Zonisamide Dosing for a 14-Year-Old Male with JME
For a 14-year-old male with JME weighing 49kg who is already on Keppra 1250mg bid and Lamotrigine 100mg bid, the recommended starting dose of zonisamide is 100mg daily with titration by 100mg every 2 weeks to a goal dosage of 200-400mg daily. 1
Starting Dose and Titration Schedule
- Initial dose: 100mg once daily
- Titration: Increase by 100mg every 2 weeks
- Target maintenance dose: 200-400mg daily (can be given as a single daily dose)

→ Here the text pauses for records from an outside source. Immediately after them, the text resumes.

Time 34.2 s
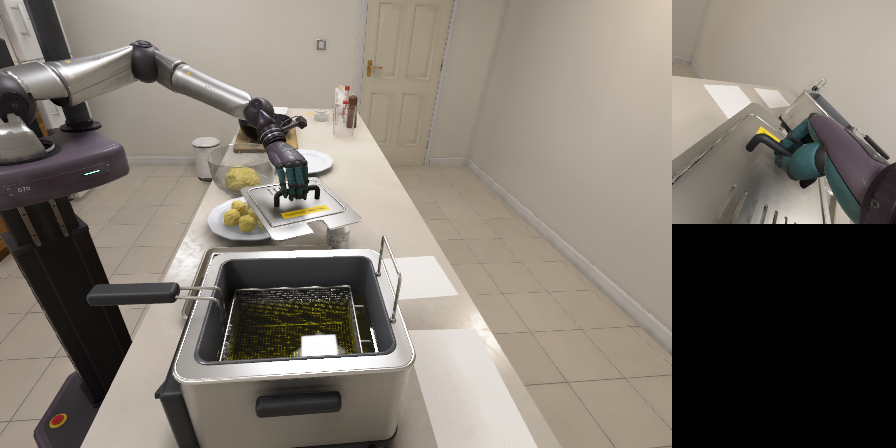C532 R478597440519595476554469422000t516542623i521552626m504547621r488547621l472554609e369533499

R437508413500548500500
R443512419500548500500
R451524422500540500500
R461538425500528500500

This titration schedule allows for monitoring of tolerability while gradually achieving therapeutic levels.
Rationale for Dosing
The recommended dosing is based on established guidelines for anticonvulsant therapy in adolescents. According to the FDA drug label, zonisamide is typically initiated at lower doses and gradually increased to minimize side effects 2. The American Academy of Neurology guidelines support this approach for adjunctive therapy in epilepsy management.
Considerations for This Patient
- Age and weight: At 14 years old and 49kg, this patient should follow the adult dosing schedule as he is above the pediatric threshold
- Current medications: The patient is already on two antiepileptic drugs (Keppra and Lamotrigine), making drug interactions an important consideration
- Type of epilepsy: JME typically responds well to broad-spectrum antiepileptic drugs, and zonisamide has shown efficacy in this syndrome 3
Monitoring Recommendations
- Monitor serum electrolytes and renal function twice annually
- Watch for potential side effects including:
- Irritability
- Confusion
- Depression
- Weight loss
Drug Interactions and Special Considerations
- Enzyme induction: Levetiracetam (Keppra) is not a significant enzyme inducer, but lamotrigine may have some effect on zonisamide metabolism
- Carbonic anhydrase inhibition: Zonisamide acts as a carbonic anhydrase inhibitor, which increases the risk of kidney stones 1
- Titration speed: While some studies suggest the possibility of more rapid loading doses 4, the standard titration is recommended for this adolescent patient to minimize adverse effects
Evidence for Efficacy in JME
Zonisamide has demonstrated effectiveness in JME with studies showing:
- 80% of patients on zonisamide monotherapy achieving good seizure control (≥50% reduction) 3
- 62% of patients becoming free of myoclonic seizures 3
- Higher retention rates for patients with generalized seizures compared to those with partial seizures 5
Common Pitfalls to Avoid
- Rapid titration: Increasing the dose too quickly can lead to increased side effects without improved efficacy
- Inadequate hydration: Due to the risk of kidney stones, adequate hydration should be emphasized
- Overlooking drug interactions: While zonisamide has fewer interactions than some antiepileptic drugs, its metabolism can be affected by enzyme-inducing medications
- Ignoring weight loss: Zonisamide can cause weight loss, which should be monitored in adolescents
By following this dosing regimen and monitoring plan, zonisamide can be safely added to this patient's current antiepileptic regimen with the goal of improved seizure control for his JME.